Either collimating or parabolic techniques provide good directional response

Figure 1: Using a single detector, either collimating or parabolic techniques provide good directional response. Search for a peak in any axis to lock on.

Another technique is to use two (or more) sensors mounted in a geometric configuration (usually with dividing walls or separators, Figure 2). When the receiver head is directly facing a transmitter beacon, the signal strengths are equal (once calibrated by trimming offsets). When not directly facing the transmitter, the magnitude of the difference in signal strength indicates the amount of deviation from centerline. This can be useful for guiding a little house robot (such as a robotic vacuum cleaner) to a charging station or home position (if there is an unobstructed path).

This technique uses two detectors

Figure 2: This technique uses two detectors (or one with two selectable antennas and a sample-and-hold) to focus in on the transmitter. Once calibrated by trimming the offset, the receiver head is directly facing the signal source when both detectors’ outputs are equal in value.

Still another technique is to use two or more transmitters and create a position-indication system employing the RF detectors. Like a mini-GPS satellite system, signal strength or phase can be used instead of correlated data to interpolate a position based on the signals received from each transmitter. This may be useful for an X-Y positioning system like a farming robot where the harvester needs to move in a predefined path to specific locations. (Note, in this case, a PWM-based signal can be applied to all the transmitters and signal delay can be used as well as strength to determine location). Here, the longer the distances, the higher the accuracy.

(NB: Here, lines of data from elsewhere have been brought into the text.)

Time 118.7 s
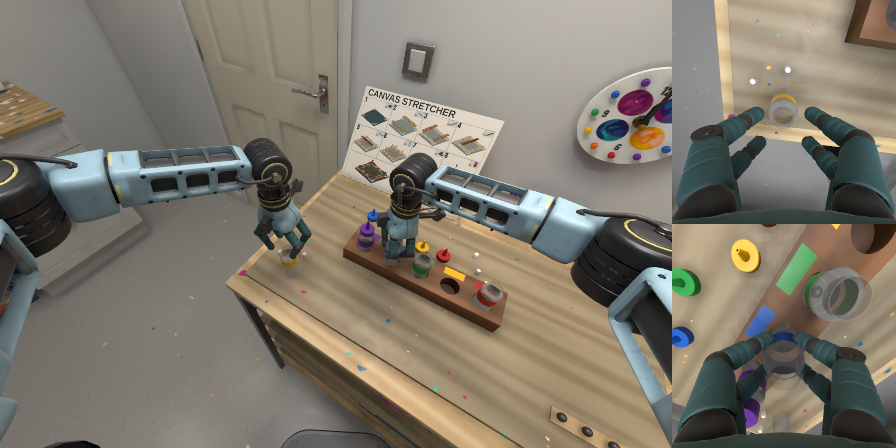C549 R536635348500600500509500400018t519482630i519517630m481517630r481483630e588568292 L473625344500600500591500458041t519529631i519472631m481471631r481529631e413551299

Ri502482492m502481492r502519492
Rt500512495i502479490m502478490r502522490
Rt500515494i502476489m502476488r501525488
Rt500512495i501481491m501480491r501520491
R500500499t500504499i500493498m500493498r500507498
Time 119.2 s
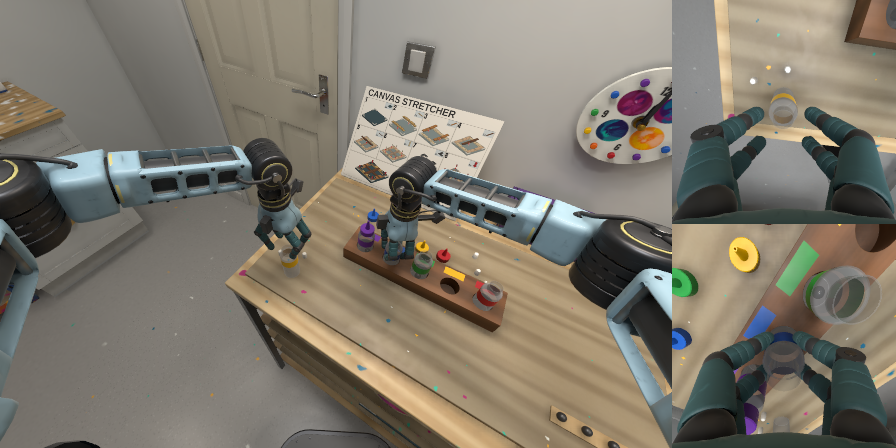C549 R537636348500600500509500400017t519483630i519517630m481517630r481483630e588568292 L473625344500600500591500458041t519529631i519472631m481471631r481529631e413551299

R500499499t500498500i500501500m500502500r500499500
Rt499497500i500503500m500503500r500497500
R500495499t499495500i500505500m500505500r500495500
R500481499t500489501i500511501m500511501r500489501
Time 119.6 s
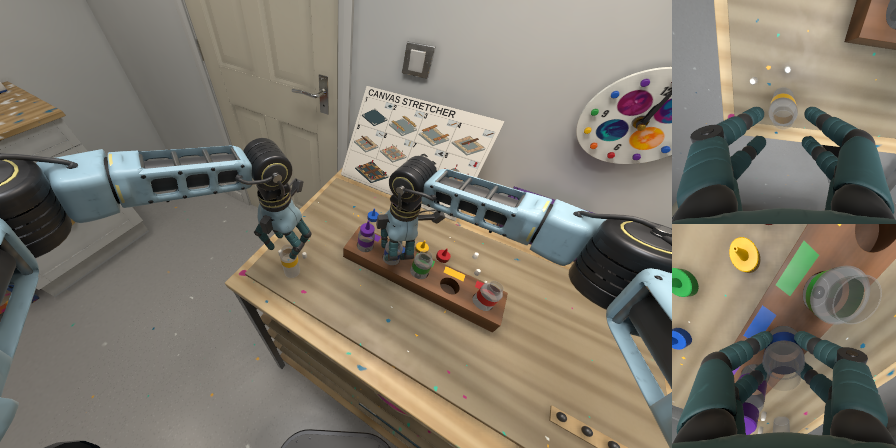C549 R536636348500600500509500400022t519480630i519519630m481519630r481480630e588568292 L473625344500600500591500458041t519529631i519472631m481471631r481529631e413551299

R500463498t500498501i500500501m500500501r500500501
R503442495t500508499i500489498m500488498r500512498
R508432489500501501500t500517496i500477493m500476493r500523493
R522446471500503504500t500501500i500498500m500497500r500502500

Using RF detectors as radios

One of the coolest uses of discrete RF detectors is to use them as a very simple, low-cost digital radio. All it takes is a gated oscillator and an antenna to create a carrier-on/ carrier-off type of radio (Figure 3). Self-clocking codes, such as Manchester Encoding, or even UART packets can be transmitted and received. A threshold detector op-amp-style receiver can allow a tuned squelch level and the use of simple single-chip, or even passive filter elements can take a broader-band RF detector and make it usable in a very specific band. The better and narrower the passband of the filter, the narrower the bandwidth becomes. This allows several channels to be operational concurrently.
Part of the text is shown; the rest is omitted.